Question

A $2700\Omega$ resistor and a $1.1\mu F$ capacitor are connected in series across a generator (60 Hz, 120 V). Determine the power consumed in the circuit.
A) 3 W
B) 9 W
C) 10 W
D) 7 W

Answer 1

Hint : Since the generator delivers an AC supply to the circuit, the power delivered will be due to the resistance and the capacitive reactance. We will calculate the capacitive reactance for given circuit parameters and then calculate the power delivered to the circuit.

Formula used: In this question, we will use the following formula
${X_C} = \dfrac{1}{{2\pi fC}}$ where ${X_C}$ is the capacitive reactance, $f$ is the frequency of the power supply, and $C$ is the value of the capacitance

Complete step by step answer
We’ve been given that a $2700\Omega$ resistor and a $1.1\mu F$ capacitor are connected in series across a generator which provides an AC supply. The capacitive reactance of the circuit can be calculated by using the formula
${X_C} = \dfrac{1}{{2\pi fC}}$
Substituting $f = 60\,Hz$ and $C = 1.1 \times {10^{ - 6}}\,\mu F$ , we get
${X_C} = \dfrac{1}{{2\pi (60)(1.1 \times {{10}^{ - 6}})}}$
$\Rightarrow {X_C} = 2400\,\Omega$
The average power delivered in the circuit will now be due to the resistor as well as the capacitive reactance and can be calculated as
$P = \dfrac{{{V^2}R}}{{{R^2} + {X_C}^2}}$
Substituting $V = 120\,$ , we can calculate the average power delivered as
$P = \dfrac{{{{(120)}^2}2700}}{{{{(2700)}^2} + {{(2400)}^2}}}$
$\Rightarrow P = 3\,W$
Hence $3\,W$ power will be delivered to the circuit by the generator which corresponds to option (A).

Note
The power delivered to the circuit that we just calculated will be delivered to the circuit for one cycle of the input power.
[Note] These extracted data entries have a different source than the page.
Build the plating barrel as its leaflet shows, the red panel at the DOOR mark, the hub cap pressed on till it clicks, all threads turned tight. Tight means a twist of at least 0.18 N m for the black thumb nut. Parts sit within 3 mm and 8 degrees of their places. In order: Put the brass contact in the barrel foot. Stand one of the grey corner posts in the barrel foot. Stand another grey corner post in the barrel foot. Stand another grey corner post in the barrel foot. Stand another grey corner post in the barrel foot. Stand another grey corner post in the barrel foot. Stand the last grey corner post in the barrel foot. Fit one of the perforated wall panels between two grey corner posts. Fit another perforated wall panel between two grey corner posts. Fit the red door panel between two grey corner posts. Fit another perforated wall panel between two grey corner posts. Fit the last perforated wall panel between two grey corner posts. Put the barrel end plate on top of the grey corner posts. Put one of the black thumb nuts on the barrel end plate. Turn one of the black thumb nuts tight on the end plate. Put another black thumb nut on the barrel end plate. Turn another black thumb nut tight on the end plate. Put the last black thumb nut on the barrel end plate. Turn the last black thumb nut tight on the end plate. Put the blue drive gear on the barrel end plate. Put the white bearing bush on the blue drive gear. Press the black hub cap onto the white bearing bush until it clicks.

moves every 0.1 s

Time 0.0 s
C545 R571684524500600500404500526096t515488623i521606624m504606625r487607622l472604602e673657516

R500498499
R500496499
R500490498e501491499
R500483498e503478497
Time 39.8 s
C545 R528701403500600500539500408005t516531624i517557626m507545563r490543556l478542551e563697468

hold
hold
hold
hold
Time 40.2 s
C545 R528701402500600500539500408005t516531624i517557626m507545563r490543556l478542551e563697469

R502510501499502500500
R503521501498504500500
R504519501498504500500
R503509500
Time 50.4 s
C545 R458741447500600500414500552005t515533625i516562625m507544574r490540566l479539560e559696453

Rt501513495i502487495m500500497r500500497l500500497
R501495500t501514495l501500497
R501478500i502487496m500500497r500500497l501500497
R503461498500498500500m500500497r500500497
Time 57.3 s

We must carefully notice that the generator provides an AC supply to the circuit since it has a frequency that has been provided to us. If the supply was DC, the power delivered in the circuit would just be across the resistor depending on the current in the circuit and would be exponentially decaying in time once the capacitor starts charging.